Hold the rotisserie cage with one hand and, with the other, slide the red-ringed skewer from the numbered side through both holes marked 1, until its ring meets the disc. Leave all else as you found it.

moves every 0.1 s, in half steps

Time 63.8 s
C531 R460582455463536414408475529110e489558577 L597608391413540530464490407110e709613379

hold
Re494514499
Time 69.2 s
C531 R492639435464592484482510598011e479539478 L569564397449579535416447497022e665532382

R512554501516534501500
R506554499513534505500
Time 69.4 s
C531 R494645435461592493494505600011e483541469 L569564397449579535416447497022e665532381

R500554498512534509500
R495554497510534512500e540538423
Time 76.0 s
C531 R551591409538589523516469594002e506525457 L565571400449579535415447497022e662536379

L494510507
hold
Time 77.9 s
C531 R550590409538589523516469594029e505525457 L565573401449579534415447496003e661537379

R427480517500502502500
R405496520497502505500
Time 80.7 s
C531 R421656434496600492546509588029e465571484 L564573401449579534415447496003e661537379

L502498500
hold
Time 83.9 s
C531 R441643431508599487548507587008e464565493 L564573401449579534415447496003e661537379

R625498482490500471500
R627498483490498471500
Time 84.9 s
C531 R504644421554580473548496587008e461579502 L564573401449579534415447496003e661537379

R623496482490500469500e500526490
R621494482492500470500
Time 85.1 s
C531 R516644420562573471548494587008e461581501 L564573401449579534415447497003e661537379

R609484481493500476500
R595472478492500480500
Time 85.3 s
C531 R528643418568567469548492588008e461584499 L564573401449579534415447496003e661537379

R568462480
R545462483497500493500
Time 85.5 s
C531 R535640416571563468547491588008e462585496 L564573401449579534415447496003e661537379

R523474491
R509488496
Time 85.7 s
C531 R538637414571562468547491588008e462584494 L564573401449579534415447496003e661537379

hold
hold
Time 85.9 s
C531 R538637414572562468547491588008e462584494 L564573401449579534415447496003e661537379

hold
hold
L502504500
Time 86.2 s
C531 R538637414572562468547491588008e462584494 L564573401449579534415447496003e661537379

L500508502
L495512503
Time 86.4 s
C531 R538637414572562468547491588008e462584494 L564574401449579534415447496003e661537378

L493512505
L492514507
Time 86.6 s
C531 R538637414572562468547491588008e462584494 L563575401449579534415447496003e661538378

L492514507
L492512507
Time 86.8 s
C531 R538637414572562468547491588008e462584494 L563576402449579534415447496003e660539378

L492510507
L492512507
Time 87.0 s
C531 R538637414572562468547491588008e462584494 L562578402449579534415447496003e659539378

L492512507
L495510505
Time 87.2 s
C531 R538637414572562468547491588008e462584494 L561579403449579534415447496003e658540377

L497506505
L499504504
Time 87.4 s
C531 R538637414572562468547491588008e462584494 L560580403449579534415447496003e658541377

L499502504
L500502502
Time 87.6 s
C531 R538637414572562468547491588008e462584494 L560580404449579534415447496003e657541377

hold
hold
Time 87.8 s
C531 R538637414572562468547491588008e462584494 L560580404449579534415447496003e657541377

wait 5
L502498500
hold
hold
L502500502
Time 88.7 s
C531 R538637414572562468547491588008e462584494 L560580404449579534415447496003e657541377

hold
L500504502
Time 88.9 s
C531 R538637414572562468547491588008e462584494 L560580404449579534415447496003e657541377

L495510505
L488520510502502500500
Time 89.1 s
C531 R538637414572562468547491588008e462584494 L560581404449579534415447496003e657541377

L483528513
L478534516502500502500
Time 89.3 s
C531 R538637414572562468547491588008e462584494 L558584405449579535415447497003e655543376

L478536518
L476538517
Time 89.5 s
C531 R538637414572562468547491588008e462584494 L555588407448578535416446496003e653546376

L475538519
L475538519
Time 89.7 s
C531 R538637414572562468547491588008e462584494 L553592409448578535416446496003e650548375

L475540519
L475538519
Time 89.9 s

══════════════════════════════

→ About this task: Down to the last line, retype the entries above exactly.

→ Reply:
Hold the rotisserie cage with one hand and, with the other, slide the red-ringed skewer from the numbered side through both holes marked 1, until its ring meets the disc. Leave all else as you found it.

moves every 0.1 s, in half steps

Time 63.8 s
C531 R460582455463536414408475529110e489558577 L597608391413540530464490407110e709613379

hold
Re494514499
Time 69.2 s
C531 R492639435464592484482510598011e479539478 L569564397449579535416447497022e665532382

R512554501516534501500
R506554499513534505500
Time 69.4 s
C531 R494645435461592493494505600011e483541469 L569564397449579535416447497022e665532381

R500554498512534509500
R495554497510534512500e540538423
Time 76.0 s
C531 R551591409538589523516469594002e506525457 L565571400449579535415447497022e662536379

L494510507
hold
Time 77.9 s
C531 R550590409538589523516469594029e505525457 L565573401449579534415447496003e661537379

R427480517500502502500
R405496520497502505500
Time 80.7 s
C531 R421656434496600492546509588029e465571484 L564573401449579534415447496003e661537379

L502498500
hold
Time 83.9 s
C531 R441643431508599487548507587008e464565493 L564573401449579534415447496003e661537379

R625498482490500471500
R627498483490498471500
Time 84.9 s
C531 R504644421554580473548496587008e461579502 L564573401449579534415447496003e661537379

R623496482490500469500e500526490
R621494482492500470500
Time 85.1 s
C531 R516644420562573471548494587008e461581501 L564573401449579534415447497003e661537379

R609484481493500476500
R595472478492500480500
Time 85.3 s
C531 R528643418568567469548492588008e461584499 L564573401449579534415447496003e661537379

R568462480
R545462483497500493500
Time 85.5 s
C531 R535640416571563468547491588008e462585496 L564573401449579534415447496003e661537379

R523474491
R509488496
Time 85.7 s
C531 R538637414571562468547491588008e462584494 L564573401449579534415447496003e661537379

hold
hold
Time 85.9 s
C531 R538637414572562468547491588008e462584494 L564573401449579534415447496003e661537379

hold
hold
L502504500
Time 86.2 s
C531 R538637414572562468547491588008e462584494 L564573401449579534415447496003e661537379

L500508502
L495512503
Time 86.4 s
C531 R538637414572562468547491588008e462584494 L564574401449579534415447496003e661537378

L493512505
L492514507
Time 86.6 s
C531 R538637414572562468547491588008e462584494 L563575401449579534415447496003e661538378

L492514507
L492512507
Time 86.8 s
C531 R538637414572562468547491588008e462584494 L563576402449579534415447496003e660539378

L492510507
L492512507
Time 87.0 s
C531 R538637414572562468547491588008e462584494 L562578402449579534415447496003e659539378

L492512507
L495510505
Time 87.2 s
C531 R538637414572562468547491588008e462584494 L561579403449579534415447496003e658540377

L497506505
L499504504
Time 87.4 s
C531 R538637414572562468547491588008e462584494 L560580403449579534415447496003e658541377

L499502504
L500502502
Time 87.6 s
C531 R538637414572562468547491588008e462584494 L560580404449579534415447496003e657541377

hold
hold
Time 87.8 s
C531 R538637414572562468547491588008e462584494 L560580404449579534415447496003e657541377

wait 5
L502498500
hold
hold
L502500502
Time 88.7 s
C531 R538637414572562468547491588008e462584494 L560580404449579534415447496003e657541377

hold
L500504502
Time 88.9 s
C531 R538637414572562468547491588008e462584494 L560580404449579534415447496003e657541377

L495510505
L488520510502502500500
Time 89.1 s
C531 R538637414572562468547491588008e462584494 L560581404449579534415447496003e657541377

L483528513
L478534516502500502500
Time 89.3 s
C531 R538637414572562468547491588008e462584494 L558584405449579535415447497003e655543376

L478536518
L476538517
Time 89.5 s
C531 R538637414572562468547491588008e462584494 L555588407448578535416446496003e653546376

L475538519
L475538519
Time 89.7 s
C531 R538637414572562468547491588008e462584494 L553592409448578535416446496003e650548375

L475540519
L475538519
Time 89.9 s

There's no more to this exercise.